News: Asset reconstruction companies (ARCs) have urged the government to extend pass-through tax status to alternative investment funds (AIFs) investing in security receipts (SRs).
About Pass-Through Tax Status

- Pass-through status is a tax rule where the business or fund itself does not pay corporation tax on its income.
- Normally, the same income can be taxed twice – once as corporation tax at the firm level and again when it is received by shareholders or investors.
- Working mechanism: Under pass-through status, the income generated by the fund (Pass-Through Entities) is taxed only in the hands of the investor, and the fund (Pass-Through Entities) does not pay tax on that same income.

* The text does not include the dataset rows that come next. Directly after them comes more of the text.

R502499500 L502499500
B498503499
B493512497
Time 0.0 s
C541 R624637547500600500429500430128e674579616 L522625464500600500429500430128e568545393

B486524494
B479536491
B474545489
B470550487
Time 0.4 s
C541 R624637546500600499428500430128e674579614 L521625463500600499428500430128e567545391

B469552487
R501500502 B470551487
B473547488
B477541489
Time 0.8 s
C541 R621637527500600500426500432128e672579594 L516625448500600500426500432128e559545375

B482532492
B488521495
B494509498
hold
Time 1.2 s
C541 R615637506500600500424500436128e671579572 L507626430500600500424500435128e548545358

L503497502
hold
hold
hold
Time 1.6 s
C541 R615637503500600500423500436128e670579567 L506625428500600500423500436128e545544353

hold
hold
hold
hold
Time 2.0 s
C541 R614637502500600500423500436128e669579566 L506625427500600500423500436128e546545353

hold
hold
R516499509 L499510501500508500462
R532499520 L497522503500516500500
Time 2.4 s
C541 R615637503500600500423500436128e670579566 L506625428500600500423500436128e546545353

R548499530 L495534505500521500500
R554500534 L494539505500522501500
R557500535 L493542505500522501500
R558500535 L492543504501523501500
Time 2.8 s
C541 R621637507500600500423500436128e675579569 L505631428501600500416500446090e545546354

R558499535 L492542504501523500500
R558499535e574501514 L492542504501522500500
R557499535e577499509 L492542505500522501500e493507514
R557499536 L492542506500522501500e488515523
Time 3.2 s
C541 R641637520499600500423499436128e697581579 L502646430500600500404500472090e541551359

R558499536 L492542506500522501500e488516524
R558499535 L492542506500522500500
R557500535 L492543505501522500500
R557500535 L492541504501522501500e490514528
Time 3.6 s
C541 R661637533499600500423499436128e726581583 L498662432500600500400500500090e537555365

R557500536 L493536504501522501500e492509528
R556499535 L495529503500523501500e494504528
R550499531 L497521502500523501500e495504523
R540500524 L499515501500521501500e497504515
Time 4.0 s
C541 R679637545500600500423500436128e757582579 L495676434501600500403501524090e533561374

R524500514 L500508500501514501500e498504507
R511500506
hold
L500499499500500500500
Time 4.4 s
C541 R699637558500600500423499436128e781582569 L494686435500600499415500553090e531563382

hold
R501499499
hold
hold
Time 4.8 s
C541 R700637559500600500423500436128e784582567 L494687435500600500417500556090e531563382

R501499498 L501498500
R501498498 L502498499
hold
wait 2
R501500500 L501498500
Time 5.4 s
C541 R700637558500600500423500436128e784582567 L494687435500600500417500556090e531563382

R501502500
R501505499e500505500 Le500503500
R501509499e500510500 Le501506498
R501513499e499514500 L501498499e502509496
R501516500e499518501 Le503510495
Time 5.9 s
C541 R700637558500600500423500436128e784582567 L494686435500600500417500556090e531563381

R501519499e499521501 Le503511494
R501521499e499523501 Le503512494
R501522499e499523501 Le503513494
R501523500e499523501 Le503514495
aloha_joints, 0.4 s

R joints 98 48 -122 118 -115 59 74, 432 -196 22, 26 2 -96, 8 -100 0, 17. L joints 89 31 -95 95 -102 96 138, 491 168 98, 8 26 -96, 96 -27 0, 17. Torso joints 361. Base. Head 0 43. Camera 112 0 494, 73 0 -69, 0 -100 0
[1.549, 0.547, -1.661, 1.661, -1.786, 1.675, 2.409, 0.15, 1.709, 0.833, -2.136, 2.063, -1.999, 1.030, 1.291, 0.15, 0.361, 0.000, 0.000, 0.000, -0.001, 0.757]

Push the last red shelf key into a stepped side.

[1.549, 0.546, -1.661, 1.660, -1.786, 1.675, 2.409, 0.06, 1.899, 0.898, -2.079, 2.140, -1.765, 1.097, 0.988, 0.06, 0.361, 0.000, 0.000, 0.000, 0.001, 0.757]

- Purpose: This system is used so that income is not taxed twice – it avoids tax at both the fund level and again at the investor level for the same amount.
- Examples of Pass-Through Entities: Examples include sole proprietorships, S corporations, master limited partnerships, limited liability partnerships, and limited liability companies.
- Indian Context:
- In 2014, the Union Budget allowed Real Estate Investment Trusts (REITs), which are pooled vehicles for investing in real estate, to have pass-through status.
- Asset Reconstruction Companies (ARCs) are currently subjected to a steep 42.74% maximum marginal tax on income from Security Receipts (SRs) at the fund level.
- This high tax rate is viewed as a deterrent to investment in ARC trusts.